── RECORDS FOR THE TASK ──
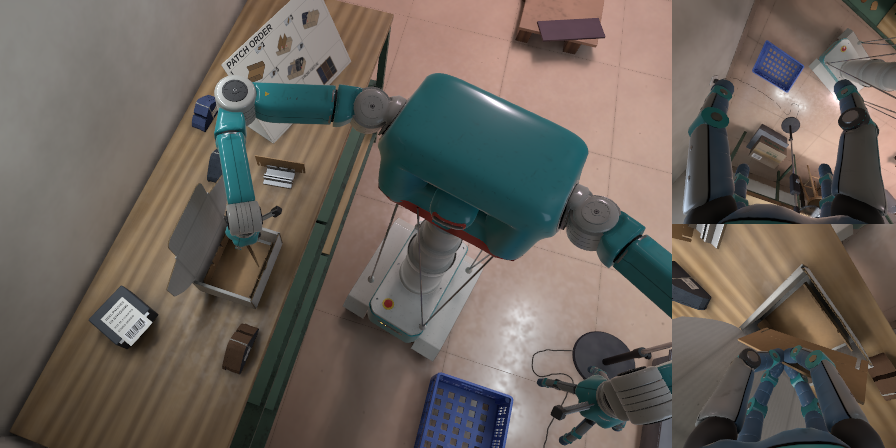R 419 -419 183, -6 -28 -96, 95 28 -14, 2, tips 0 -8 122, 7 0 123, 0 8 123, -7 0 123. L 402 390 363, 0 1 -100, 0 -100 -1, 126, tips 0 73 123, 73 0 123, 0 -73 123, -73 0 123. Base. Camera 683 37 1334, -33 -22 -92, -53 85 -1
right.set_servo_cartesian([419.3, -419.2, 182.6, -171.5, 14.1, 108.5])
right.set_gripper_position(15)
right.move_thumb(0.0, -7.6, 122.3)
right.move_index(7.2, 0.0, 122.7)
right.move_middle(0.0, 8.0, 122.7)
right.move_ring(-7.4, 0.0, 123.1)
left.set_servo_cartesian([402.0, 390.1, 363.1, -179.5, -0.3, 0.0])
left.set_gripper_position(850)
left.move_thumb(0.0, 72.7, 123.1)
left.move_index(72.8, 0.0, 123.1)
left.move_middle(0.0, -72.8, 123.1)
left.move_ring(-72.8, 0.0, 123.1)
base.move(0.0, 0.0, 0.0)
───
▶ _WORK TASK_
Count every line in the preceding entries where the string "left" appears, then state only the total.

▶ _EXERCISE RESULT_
6